Surely most adults can relate. Lowery has the tricky task of satisfying them while trying to give younger audiences a formative viewing experience. And so we get certain paradoxes, as when the familiar flight plan — “second star to the right and straight on ’til morning” — takes an unexpected detour through a magic portal in Big Ben tower. On the other side, Neverland is represented by the Faroe Islands: brilliant emerald turf shining atop sharp, dark rocks, so far removed from any continent that this could be a dream, or another dimension altogether.

Visually, the movie owes more to the later entries in the “Harry Potter” series, with their dark, greenish-black atmosphere and gloomy visual effects, than it does vintage Disney cartoons.
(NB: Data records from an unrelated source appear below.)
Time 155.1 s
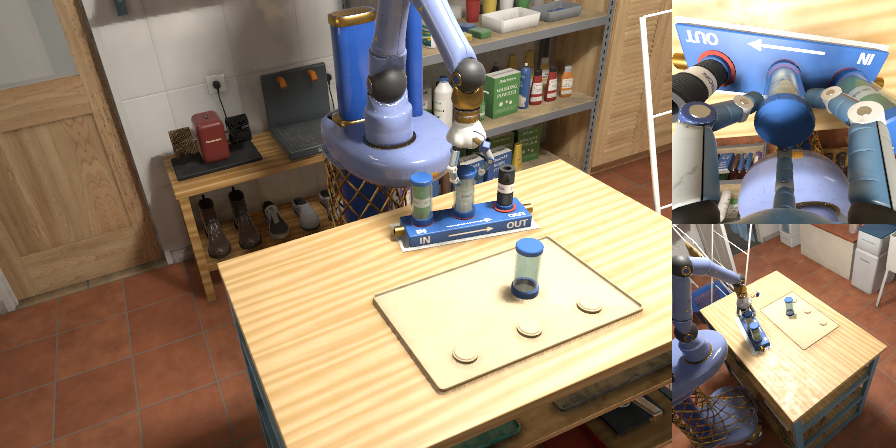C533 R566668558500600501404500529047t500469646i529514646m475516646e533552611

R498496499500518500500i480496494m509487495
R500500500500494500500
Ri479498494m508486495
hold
By now, our eyes have grown weary of fake lens flares and digitally generated magic-hour effects. All these years after “The Lord of the Rings,” that trilogy is still dictating the look of young-adult fantasy movies — as when the camera swoops alongside Tiger Lily (Alyssa Wapanatâhk) on horseback, then cuts to a dramatic wide shot as she launches Peter Pan off a cliff.
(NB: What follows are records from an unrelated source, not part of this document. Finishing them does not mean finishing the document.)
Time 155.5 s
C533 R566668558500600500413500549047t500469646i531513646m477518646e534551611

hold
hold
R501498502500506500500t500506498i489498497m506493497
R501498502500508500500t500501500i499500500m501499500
One sequence, in which pixie dust allows Peter and Wendy to rotate Hook’s ship 360 degrees in midair, feels as original as anything in Lowery’s “The Green Knight.” At times like this, the footage begs to be seen on the biggest of screens, rather than squeezed onto whatever devices people use to watch Disney+. But the narrative never rises to the same level. In Disney’s haste to adapt more of its precious IP, the studio has sublimated another classic into mere “content,” to be swept downstream and forgotten.

“Peter Pan and Wendy” releases on Disney+ on April 28.